Leslie’s New Year

For the most part birthdays were always great growing up. Plenty of food. Plenty of attention. Plenty of cake. My eighteenth birthday was a page out of a dream with my date cooking me dinner at his place and singing me a song on his guitar for dessert. After that? Blech. The next note worthy birthday event would not occur for eight long years.

In 2009, on my birthday, I had some major life changes that occured. It was such a dark time and I felt as though I lost everyone and everything that I had worked with, for, and towards. In hindsight, that year (or so) was important. It was a year of grieving. Necessary grieving of old expectations, relationships, hopes, and promises.

Last year’s theme was ‘Think Pink’. I focused, and encouraged others to focus, on the ‘pink’ parts of life. Flirty, bright, passionate, feminine, lively, sexy, fun…We celebrated our pink with a two-part event with the first part being family night at the bowling alley and Saturday evening spent at a plush night spot in beautiful downtown Detroit.

My theme this year is ‘Leslie’s New Year’. I celebrated My New Year’s Eve at a steakhouse with a small group of family and friends. On my New Year’s Day I went to my cousin, aka The Hair Diva, and got the works. Later that night, I went on a date at a medium-high glitz velocity including Cuban cuisine and dancing at a Martini Bar just caliente to heat up the snowstorm.

Just as is the case with the start of the calendar year, My New Year is not a day but a year. See…I have always been a goal-oriented person and many of the accomplishments I have made in my life were motivated by a goal and fulfilled by hard work, perserverance, yadda yadda {you know the rest}. What struck me this past holiday season was, however, I am not in the same place, not even the same person who has made and succeeded at these resolutions.

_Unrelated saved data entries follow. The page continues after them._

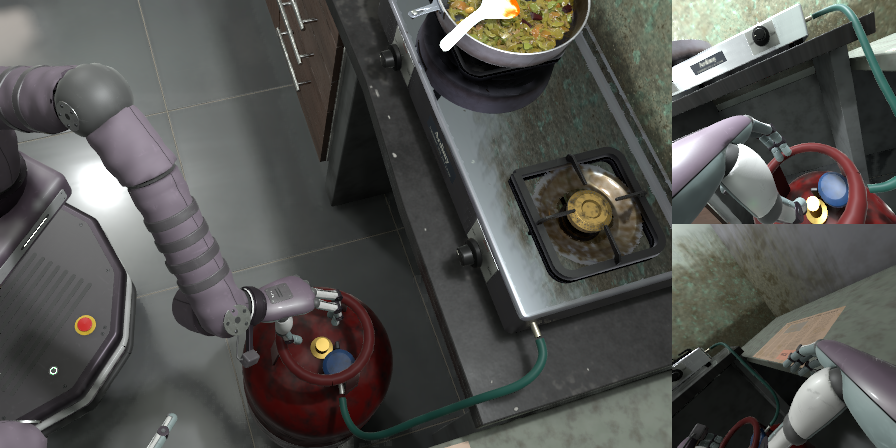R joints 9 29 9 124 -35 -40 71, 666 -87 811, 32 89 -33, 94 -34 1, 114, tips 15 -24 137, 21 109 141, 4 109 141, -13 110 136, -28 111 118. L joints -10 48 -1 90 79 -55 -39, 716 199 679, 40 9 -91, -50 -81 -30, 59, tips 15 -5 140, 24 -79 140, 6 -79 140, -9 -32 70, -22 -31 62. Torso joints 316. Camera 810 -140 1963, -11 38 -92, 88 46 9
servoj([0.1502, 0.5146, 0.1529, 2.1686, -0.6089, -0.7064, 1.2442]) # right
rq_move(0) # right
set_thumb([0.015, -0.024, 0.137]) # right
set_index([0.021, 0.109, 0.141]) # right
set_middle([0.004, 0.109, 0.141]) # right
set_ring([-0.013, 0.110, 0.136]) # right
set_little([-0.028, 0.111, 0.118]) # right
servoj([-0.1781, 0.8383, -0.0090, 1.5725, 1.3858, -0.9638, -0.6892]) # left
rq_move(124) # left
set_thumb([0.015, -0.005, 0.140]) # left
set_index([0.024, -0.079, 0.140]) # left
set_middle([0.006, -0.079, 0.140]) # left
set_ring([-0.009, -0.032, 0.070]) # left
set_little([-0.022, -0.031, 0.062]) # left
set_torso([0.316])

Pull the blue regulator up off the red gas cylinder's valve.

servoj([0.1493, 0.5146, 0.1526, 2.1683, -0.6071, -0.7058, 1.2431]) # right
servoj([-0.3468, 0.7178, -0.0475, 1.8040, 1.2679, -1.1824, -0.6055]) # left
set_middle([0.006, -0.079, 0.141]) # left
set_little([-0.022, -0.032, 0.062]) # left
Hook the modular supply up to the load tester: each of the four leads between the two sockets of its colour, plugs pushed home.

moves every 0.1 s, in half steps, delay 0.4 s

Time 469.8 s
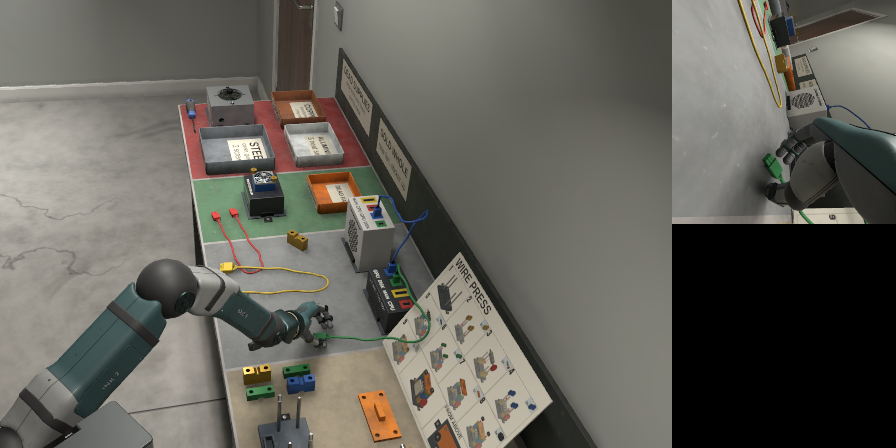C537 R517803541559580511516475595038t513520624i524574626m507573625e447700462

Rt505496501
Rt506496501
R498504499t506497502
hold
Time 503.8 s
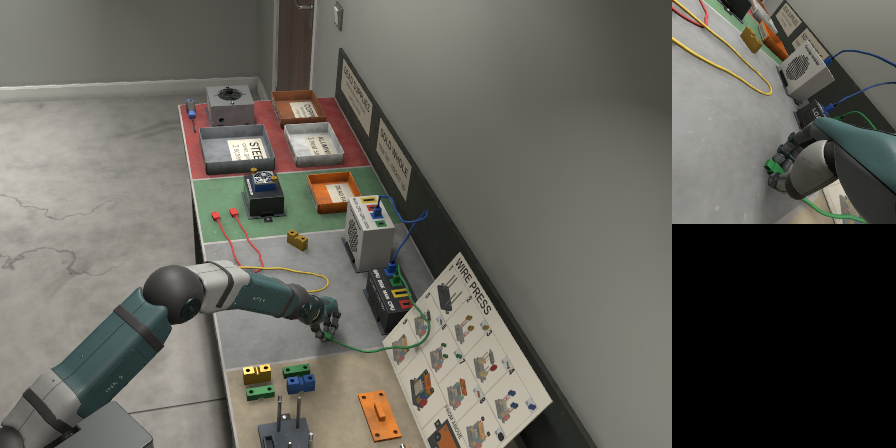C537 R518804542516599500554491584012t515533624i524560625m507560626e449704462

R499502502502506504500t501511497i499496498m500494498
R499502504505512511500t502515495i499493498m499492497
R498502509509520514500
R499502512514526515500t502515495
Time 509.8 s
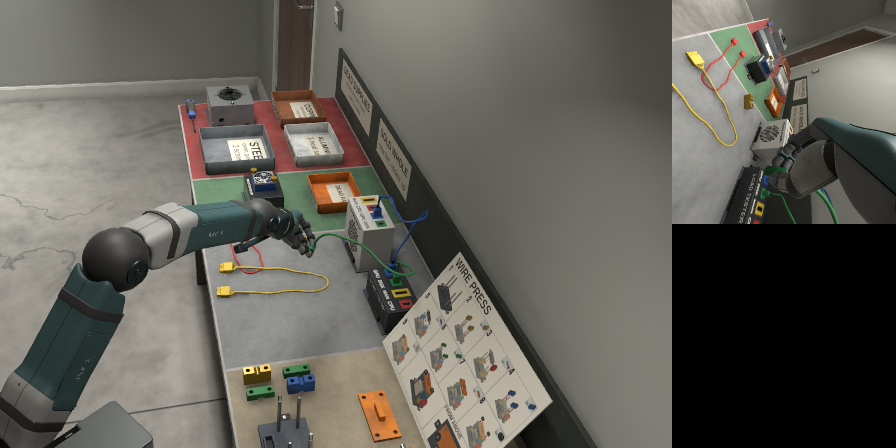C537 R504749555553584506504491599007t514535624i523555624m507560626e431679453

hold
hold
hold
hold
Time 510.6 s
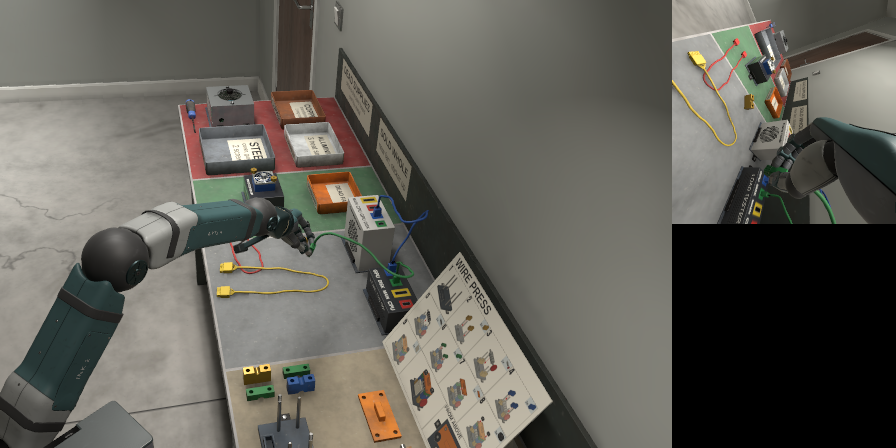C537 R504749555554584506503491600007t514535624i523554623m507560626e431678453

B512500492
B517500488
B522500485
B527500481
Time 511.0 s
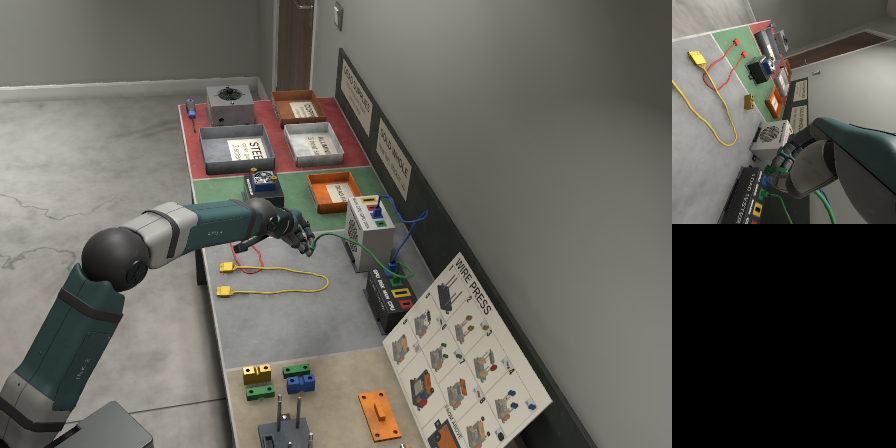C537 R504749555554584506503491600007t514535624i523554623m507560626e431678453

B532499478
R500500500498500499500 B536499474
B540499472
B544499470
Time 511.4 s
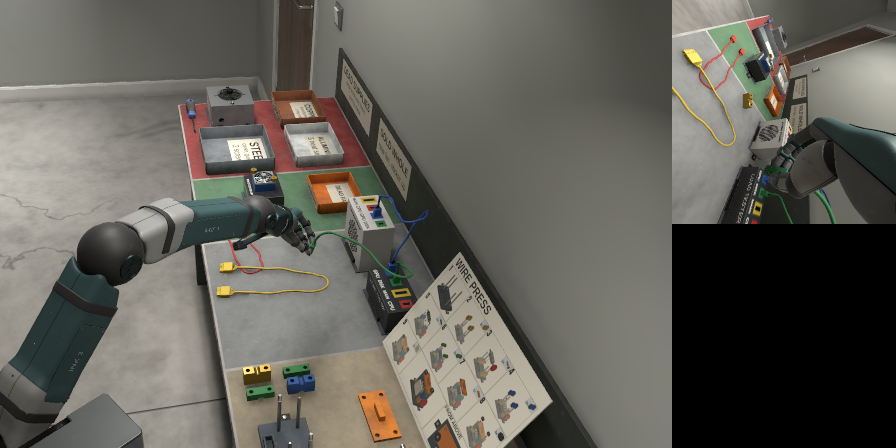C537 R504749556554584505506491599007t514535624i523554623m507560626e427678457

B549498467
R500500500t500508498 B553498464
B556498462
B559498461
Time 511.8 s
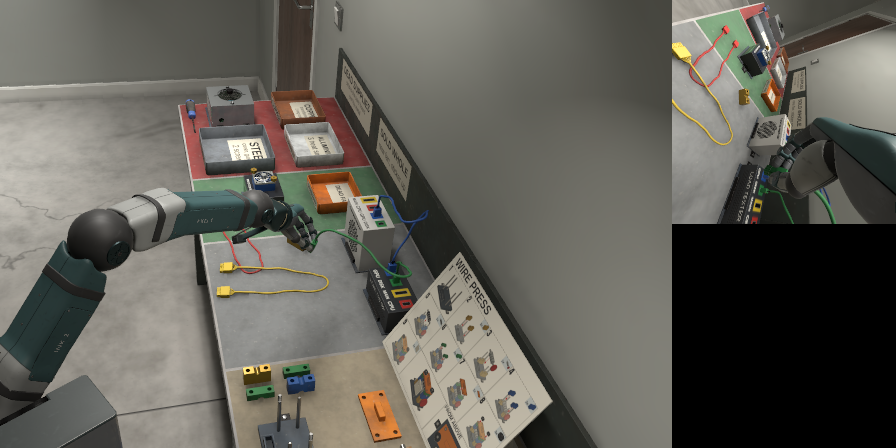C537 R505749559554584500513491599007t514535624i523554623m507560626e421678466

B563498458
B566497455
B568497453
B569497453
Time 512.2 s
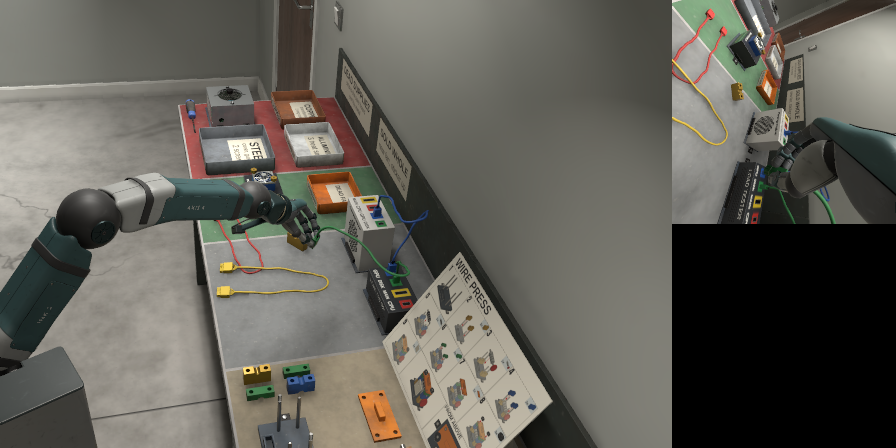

Over the past eight years, I have been in a constant state of transition and change, moving farther away from my foundation.

The start of my New Year marked the beginning of my year-long trek to rebuilding my foundation in my life as it is…not grounded in past or future circumstances…but where I am right now.

Today marks the beginning of something new. A new chapter. I am not even completely sure of all it entails. It is unwritten chapter. But, to the best of my ability, I will share it with you.